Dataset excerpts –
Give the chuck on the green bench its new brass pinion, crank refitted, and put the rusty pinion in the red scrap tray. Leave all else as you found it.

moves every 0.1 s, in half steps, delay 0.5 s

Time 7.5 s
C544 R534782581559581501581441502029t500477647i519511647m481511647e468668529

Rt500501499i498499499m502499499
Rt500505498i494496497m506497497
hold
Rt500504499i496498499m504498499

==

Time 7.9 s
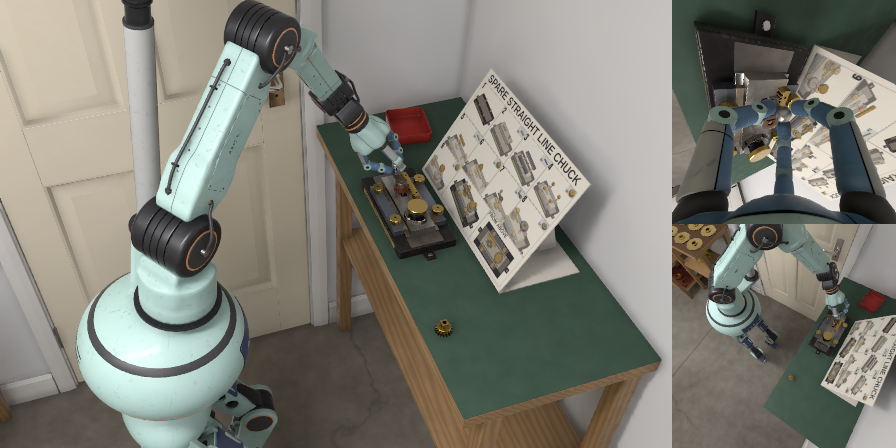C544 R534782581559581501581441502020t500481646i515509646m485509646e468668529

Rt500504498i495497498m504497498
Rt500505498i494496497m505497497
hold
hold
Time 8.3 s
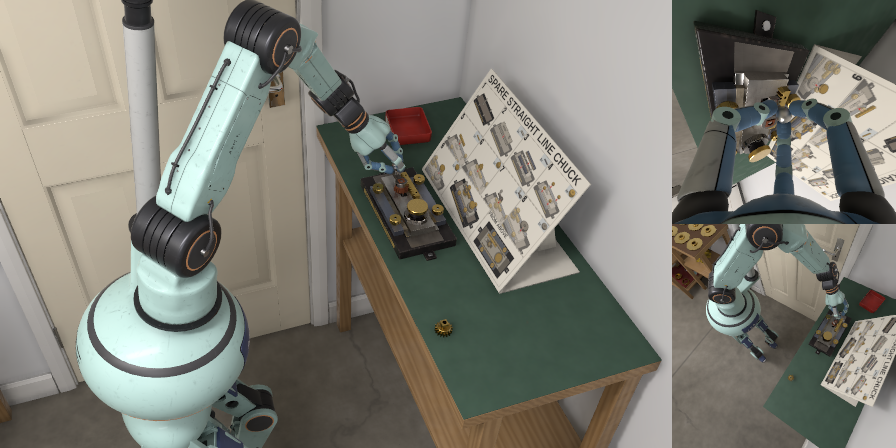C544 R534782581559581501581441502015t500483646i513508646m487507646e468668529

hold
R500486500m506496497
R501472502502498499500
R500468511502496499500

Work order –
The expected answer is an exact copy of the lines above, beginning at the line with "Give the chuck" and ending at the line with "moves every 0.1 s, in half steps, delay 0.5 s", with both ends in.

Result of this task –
Give the chuck on the green bench its new brass pinion, crank refitted, and put the rusty pinion in the red scrap tray. Leave all else as you found it.

moves every 0.1 s, in half steps, delay 0.5 s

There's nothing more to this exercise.